主人公の憲は常に頭痛に苛まれている。「脳がフル回転し続けているため、日常生活ではぼんやりしがちで、周囲への気遣いまで手が回らない」という設定は、超能力を単なる万能な力としてではなく、生活に支障をきたすリアルな特性として描いている。勉強こそ「イージーモード」だったものの、自分を守ろうとする保守的な性格ゆえに、ネガティブな記憶が優先的に呼び起こされてしまうという能力者ゆえの孤独が胸を打つ。

「人の多面性」を暴き出す。消したい記憶と向き合う特殊清掃員の眼差し

物語は、単なる遺体発見では終わらない。

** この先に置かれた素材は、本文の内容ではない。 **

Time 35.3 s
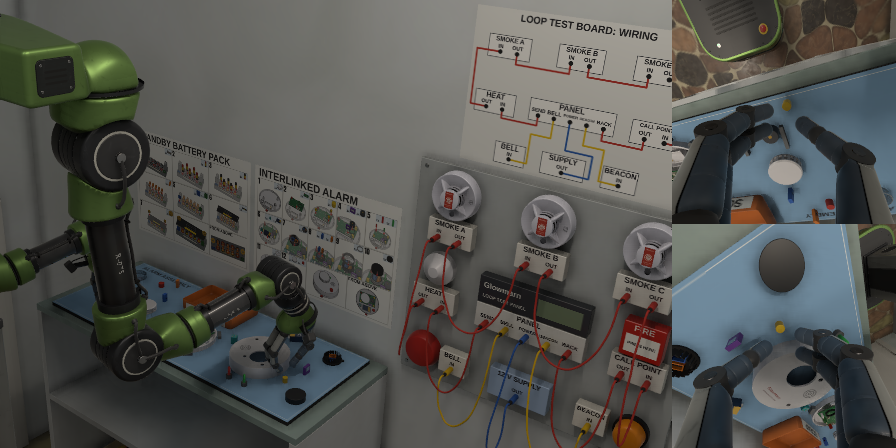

憲が辿り着いた遺族である死んだ男の娘は、父親との忌まわしい記憶を消したいと願っていた。亡くなった男は、人には言えない罪を犯していたのだ。「外面からは想像もつかない“ある一面”をどう見せていくか」をテーマに掲げる作者の言葉通り、物語は人間の美しさと醜さを残酷なまでに描き出す。

同じように消えないトラウマを抱えて生きてきた憲は、彼女の願いにどう向き合うのか。ヤングマガジンでの活動やKADOKAWAのアンソロジーへの寄稿など、ジャンルを問わず魅力的なキャラクターを描き続ける可惜夜季央さん。本作『記憶遺棄』は、単なるSF設定に留まらず、私たちの記憶の在り方そのものを問いかける一作となっている。